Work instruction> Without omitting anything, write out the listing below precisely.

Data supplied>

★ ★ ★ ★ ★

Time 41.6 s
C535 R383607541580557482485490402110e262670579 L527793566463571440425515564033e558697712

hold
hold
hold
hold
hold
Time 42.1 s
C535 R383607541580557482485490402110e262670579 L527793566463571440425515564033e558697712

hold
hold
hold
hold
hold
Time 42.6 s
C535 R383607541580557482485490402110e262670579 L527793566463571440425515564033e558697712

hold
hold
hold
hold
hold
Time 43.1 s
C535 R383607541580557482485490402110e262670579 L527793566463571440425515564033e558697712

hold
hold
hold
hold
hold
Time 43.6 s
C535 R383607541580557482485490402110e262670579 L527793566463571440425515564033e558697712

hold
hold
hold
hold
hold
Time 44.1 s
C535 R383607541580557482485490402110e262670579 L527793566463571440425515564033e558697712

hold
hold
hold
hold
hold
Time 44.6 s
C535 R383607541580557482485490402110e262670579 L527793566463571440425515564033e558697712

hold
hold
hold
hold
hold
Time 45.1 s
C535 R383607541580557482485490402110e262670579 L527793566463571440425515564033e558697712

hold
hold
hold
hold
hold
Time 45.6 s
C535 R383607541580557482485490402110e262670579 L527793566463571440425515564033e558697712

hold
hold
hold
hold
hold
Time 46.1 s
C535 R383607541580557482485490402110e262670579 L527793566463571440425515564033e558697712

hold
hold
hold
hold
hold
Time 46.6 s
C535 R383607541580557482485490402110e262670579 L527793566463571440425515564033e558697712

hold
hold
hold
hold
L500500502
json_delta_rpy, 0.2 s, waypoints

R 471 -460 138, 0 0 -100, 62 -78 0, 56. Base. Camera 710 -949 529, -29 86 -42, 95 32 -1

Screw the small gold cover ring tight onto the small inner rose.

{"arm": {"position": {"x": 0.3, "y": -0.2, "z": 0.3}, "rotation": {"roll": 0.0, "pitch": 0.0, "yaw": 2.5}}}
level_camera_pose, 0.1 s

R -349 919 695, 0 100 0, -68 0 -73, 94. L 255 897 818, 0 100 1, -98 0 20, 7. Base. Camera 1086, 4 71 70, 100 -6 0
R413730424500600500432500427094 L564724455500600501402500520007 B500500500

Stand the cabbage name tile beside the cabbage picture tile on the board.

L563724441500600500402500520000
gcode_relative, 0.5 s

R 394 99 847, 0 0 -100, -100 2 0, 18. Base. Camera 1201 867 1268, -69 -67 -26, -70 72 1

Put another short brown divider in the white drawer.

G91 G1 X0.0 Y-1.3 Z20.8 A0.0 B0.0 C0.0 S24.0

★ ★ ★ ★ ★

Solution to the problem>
Time 41.6 s
C535 R383607541580557482485490402110e262670579 L527793566463571440425515564033e558697712

hold
hold
hold
hold
hold
Time 42.1 s
C535 R383607541580557482485490402110e262670579 L527793566463571440425515564033e558697712

hold
hold
hold
hold
hold
Time 42.6 s
C535 R383607541580557482485490402110e262670579 L527793566463571440425515564033e558697712

hold
hold
hold
hold
hold
Time 43.1 s
C535 R383607541580557482485490402110e262670579 L527793566463571440425515564033e558697712

hold
hold
hold
hold
hold
Time 43.6 s
C535 R383607541580557482485490402110e262670579 L527793566463571440425515564033e558697712

hold
hold
hold
hold
hold
Time 44.1 s
C535 R383607541580557482485490402110e262670579 L527793566463571440425515564033e558697712

hold
hold
hold
hold
hold
Time 44.6 s
C535 R383607541580557482485490402110e262670579 L527793566463571440425515564033e558697712

hold
hold
hold
hold
hold
Time 45.1 s
C535 R383607541580557482485490402110e262670579 L527793566463571440425515564033e558697712

hold
hold
hold
hold
hold
Time 45.6 s
C535 R383607541580557482485490402110e262670579 L527793566463571440425515564033e558697712

hold
hold
hold
hold
hold
Time 46.1 s
C535 R383607541580557482485490402110e262670579 L527793566463571440425515564033e558697712

hold
hold
hold
hold
hold
Time 46.6 s
C535 R383607541580557482485490402110e262670579 L527793566463571440425515564033e558697712

hold
hold
hold
hold
L500500502
json_delta_rpy, 0.2 s, waypoints

R 471 -460 138, 0 0 -100, 62 -78 0, 56. Base. Camera 710 -949 529, -29 86 -42, 95 32 -1

Screw the small gold cover ring tight onto the small inner rose.

{"arm": {"position": {"x": 0.3, "y": -0.2, "z": 0.3}, "rotation": {"roll": 0.0, "pitch": 0.0, "yaw": 2.5}}}
level_camera_pose, 0.1 s

R -349 919 695, 0 100 0, -68 0 -73, 94. L 255 897 818, 0 100 1, -98 0 20, 7. Base. Camera 1086, 4 71 70, 100 -6 0
R413730424500600500432500427094 L564724455500600501402500520007 B500500500

Stand the cabbage name tile beside the cabbage picture tile on the board.

L563724441500600500402500520000
gcode_relative, 0.5 s

R 394 99 847, 0 0 -100, -100 2 0, 18. Base. Camera 1201 867 1268, -69 -67 -26, -70 72 1

Put another short brown divider in the white drawer.

G91 G1 X0.0 Y-1.3 Z20.8 A0.0 B0.0 C0.0 S24.0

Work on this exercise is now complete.